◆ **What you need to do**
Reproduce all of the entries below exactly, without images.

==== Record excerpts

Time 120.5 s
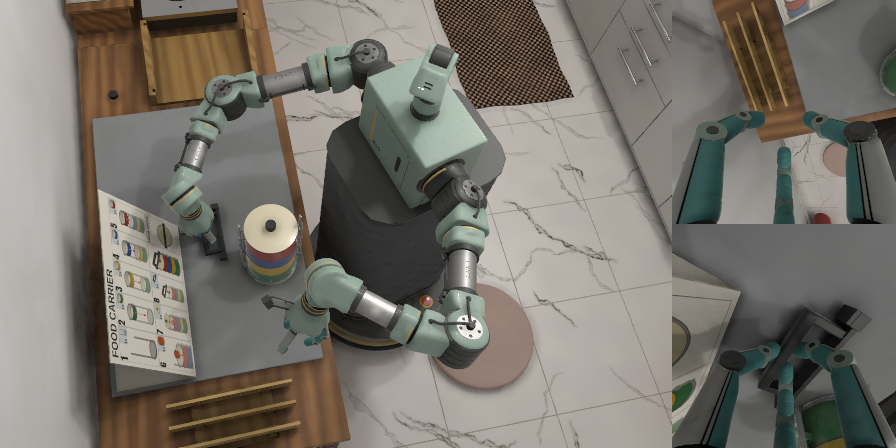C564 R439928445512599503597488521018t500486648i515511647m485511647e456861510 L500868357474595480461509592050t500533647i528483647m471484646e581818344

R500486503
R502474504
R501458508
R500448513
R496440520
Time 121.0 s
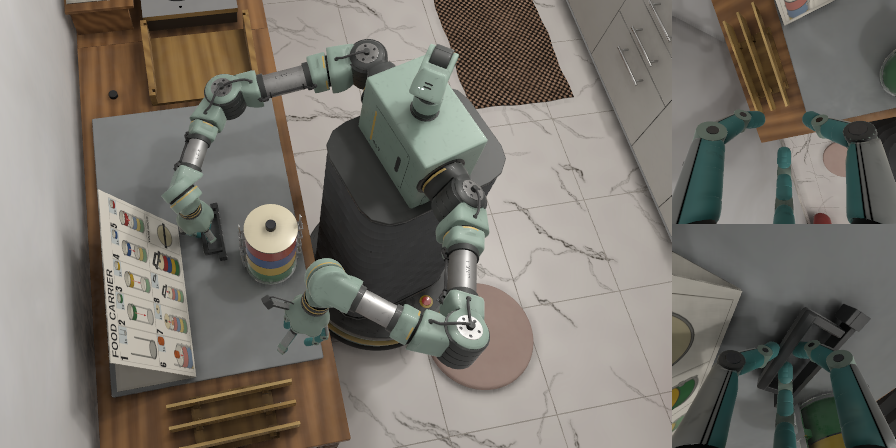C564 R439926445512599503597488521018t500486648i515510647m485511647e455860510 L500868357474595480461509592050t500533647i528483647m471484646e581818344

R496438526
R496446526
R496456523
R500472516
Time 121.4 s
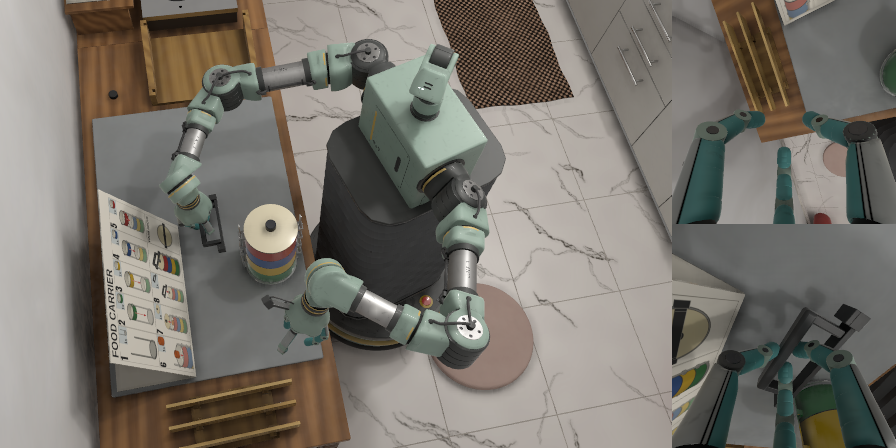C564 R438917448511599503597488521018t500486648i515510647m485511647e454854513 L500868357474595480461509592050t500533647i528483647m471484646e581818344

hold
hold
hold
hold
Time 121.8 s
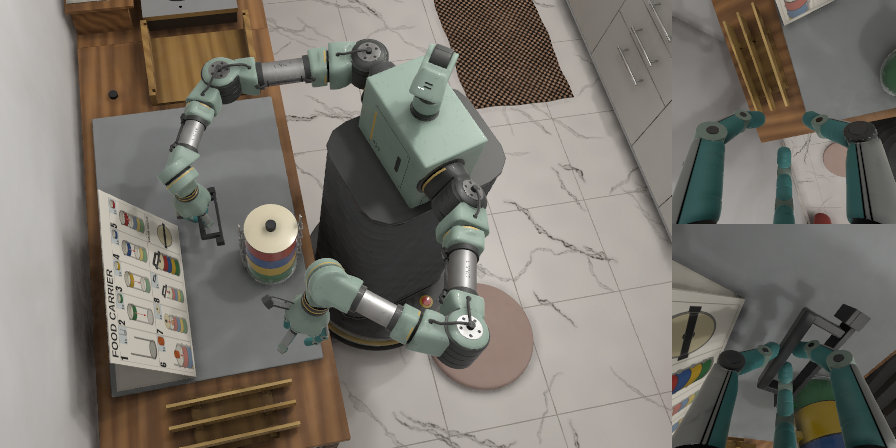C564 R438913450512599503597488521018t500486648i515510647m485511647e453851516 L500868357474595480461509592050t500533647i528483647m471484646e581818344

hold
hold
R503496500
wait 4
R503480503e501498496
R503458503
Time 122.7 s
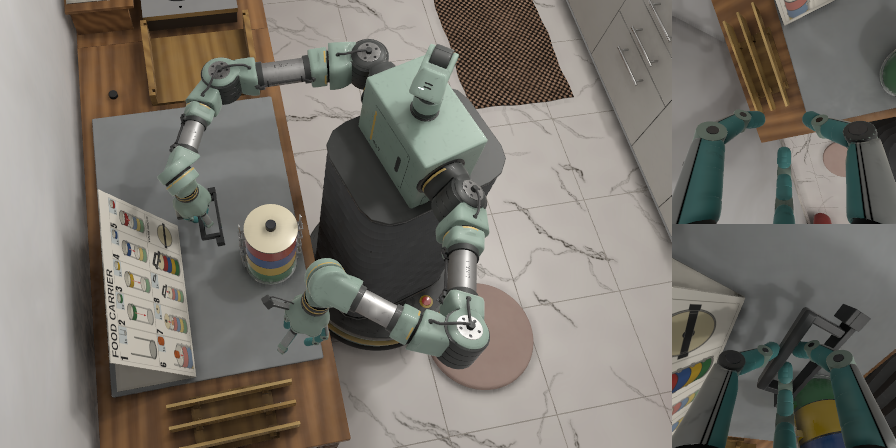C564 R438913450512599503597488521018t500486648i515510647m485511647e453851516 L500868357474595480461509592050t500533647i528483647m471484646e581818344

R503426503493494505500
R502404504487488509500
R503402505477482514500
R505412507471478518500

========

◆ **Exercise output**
Time 120.5 s
C564 R439928445512599503597488521018t500486648i515511647m485511647e456861510 L500868357474595480461509592050t500533647i528483647m471484646e581818344

R500486503
R502474504
R501458508
R500448513
R496440520
Time 121.0 s
C564 R439926445512599503597488521018t500486648i515510647m485511647e455860510 L500868357474595480461509592050t500533647i528483647m471484646e581818344

R496438526
R496446526
R496456523
R500472516
Time 121.4 s
C564 R438917448511599503597488521018t500486648i515510647m485511647e454854513 L500868357474595480461509592050t500533647i528483647m471484646e581818344

hold
hold
hold
hold
Time 121.8 s
C564 R438913450512599503597488521018t500486648i515510647m485511647e453851516 L500868357474595480461509592050t500533647i528483647m471484646e581818344

hold
hold
R503496500
wait 4
R503480503e501498496
R503458503
Time 122.7 s
C564 R438913450512599503597488521018t500486648i515510647m485511647e453851516 L500868357474595480461509592050t500533647i528483647m471484646e581818344

R503426503493494505500
R502404504487488509500
R503402505477482514500
R505412507471478518500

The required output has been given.